Meeting Summary: CS 315-01 Lecture/Lab — Fall 2025¶

Quick Recap¶

The session covered debugging strategies for Project 4 and Lab 6, with demonstrations of custom test programs, GDB, and code instrumentation.
Greg explained cache memory fundamentals, focusing on direct-mapped caching, address mapping, and the roles of tags and validity bits.
The discussion compared direct-mapped, fully associative, and set-associative caches.
Implementation guidance for Project 4 included extending block size and adding LRU for set-associative caches.
Demonstrations showed how increasing block size can improve cache performance due to spatial locality.

Students: Understand the provided direct-mapped cache (block size = 1) in the starter code.
Students: Extend the direct-mapped cache to support a 4-word block size for Project 4.
Students: Implement a set-associative cache with an LRU replacement policy for misses.
Students: Review the cache memory guide to reinforce lecture concepts.
Students: Test cache implementations with different configurations to evaluate performance.
Greg: Fix formatting issues in the online cache guide.

Greg emphasized incremental development and careful inspection of code.
Recommended approaches:
Create targeted custom test programs.
Use GDB for step-by-step debugging (set breakpoints, inspect registers, trace instruction execution).
Instrument code with print statements to observe control flow and state.
Students are encouraged to become comfortable with these tools to debug effectively.

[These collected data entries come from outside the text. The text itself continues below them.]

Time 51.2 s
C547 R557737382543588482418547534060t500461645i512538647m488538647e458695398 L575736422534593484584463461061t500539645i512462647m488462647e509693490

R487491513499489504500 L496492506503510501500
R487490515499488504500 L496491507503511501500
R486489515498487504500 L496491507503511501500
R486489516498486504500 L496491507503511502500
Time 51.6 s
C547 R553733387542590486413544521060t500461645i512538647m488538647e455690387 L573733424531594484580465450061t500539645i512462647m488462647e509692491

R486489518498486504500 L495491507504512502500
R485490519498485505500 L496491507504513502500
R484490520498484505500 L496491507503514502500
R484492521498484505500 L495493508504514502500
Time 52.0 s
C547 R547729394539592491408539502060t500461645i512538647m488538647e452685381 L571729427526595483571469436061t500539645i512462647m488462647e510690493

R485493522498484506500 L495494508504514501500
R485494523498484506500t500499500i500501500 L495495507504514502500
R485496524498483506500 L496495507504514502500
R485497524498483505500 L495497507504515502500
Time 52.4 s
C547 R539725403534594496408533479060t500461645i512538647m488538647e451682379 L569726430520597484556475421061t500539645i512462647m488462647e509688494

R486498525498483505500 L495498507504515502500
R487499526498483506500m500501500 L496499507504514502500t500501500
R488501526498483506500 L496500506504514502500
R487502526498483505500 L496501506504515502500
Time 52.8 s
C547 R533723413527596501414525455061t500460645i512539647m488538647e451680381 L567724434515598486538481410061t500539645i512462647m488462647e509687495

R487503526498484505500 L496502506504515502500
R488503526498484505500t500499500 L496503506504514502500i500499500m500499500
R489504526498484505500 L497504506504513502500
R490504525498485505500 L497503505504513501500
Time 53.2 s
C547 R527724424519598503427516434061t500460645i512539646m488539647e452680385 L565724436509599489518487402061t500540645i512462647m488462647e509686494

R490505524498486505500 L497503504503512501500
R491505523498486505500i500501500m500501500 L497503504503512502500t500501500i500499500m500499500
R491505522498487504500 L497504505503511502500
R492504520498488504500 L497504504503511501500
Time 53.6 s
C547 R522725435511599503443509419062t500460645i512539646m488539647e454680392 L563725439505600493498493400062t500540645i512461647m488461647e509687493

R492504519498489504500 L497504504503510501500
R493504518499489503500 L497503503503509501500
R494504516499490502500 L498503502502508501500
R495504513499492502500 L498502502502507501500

The cache serves as fast static RAM between the CPU and main memory.
Key concepts:
Cache hits and misses; performance measured via hit/miss rates.
Cache types: direct-mapped (focus of Project 4), fully associative, and set-associative.
Direct-mapped cache components:
Tag, data, and a valid bit.
Tags uniquely identify the memory block; valid bits indicate if a slot contains usable data.

Addresses are 64-bit, but the cache stores 32-bit words; addresses are word-aligned (multiples of 4 bytes).
Word index = byte address / 4.
In a direct-mapped cache, each word maps to exactly one slot:
Slot index = word index mod number_of_slots (e.g., with 4 slots, index ∈ {0,1,2,3}).
Bit-level view:
Shift the byte address right by 2 to get the word address.
Use low bits of the word address for the slot index (mask depends on number_of_slots).
Remaining higher bits form the tag.
Checking a slot:
If valid and tags match: hit.
Otherwise: miss; load data from memory and update tag and valid bit.
As the number of slots increases, the tag shrinks accordingly because more index bits are used.

The slot index can be computed by:
Modulus on the word index: slot = word_index % number_of_slots.
Bit masking when number_of_slots is a power of two (e.g., slot = word_index & (number_of_slots - 1)).
Extracting indices from a byte address:
Right-shift by 2 to get the word address, then apply the mask.

Programs often access adjacent memory locations (spatial locality).
Caches exploit this by transferring multi-word blocks to reduce average latency.
Although the first access (miss) incurs a startup cost, fetching a block amortizes the cost across subsequent nearby accesses.

With block size > 1 word, the address decomposes into:
Tag | Index | Word offset (to select a word within a block).
Project 4 extends the direct-mapped cache to a 4-word block size:
Requires adding a word offset and storing multiple words per slot.
The cache must support both direct-mapped and set-associative modes, configured via an enum in RVEMU.h.

Direct-mapped: simple, fast, but less flexible (one slot per index).
Fully associative: any block can go anywhere; best flexibility but high complexity—rare for general instruction/data caches.
Set-associative: compromise approach; the index selects a set, and the block can occupy any “way” within that set.
The provided simulator focuses on instruction memory references (no data cache simulation).

Address breakdown:
Tag | Set index | Word offset (for block size > 1).
Lookup steps:
Compute set index and tag from the address.
Search all ways in the set for a valid entry with a matching tag.
On hit: return data; update recency metadata.
On miss: choose a replacement way—prefer an invalid (unused) way; otherwise, evict the Least Recently Used.
LRU policy:
Track recency using a timestamp or a “reference counter” proxy updated on each memory reference.
Handling fills:
Load the entire block from memory, set tag/valid, initialize per-word data, and update LRU metadata.

Students should connect the provided pseudocode and data structures to the starter code to understand slot organization and tagging.
Observed effect of block size:
Increasing block size from 1 to 4 improved hit ratio from about 62% to 85%, demonstrating spatial locality benefits.
Students are encouraged to experiment with configurations, consult the guide, and ask questions during office hours.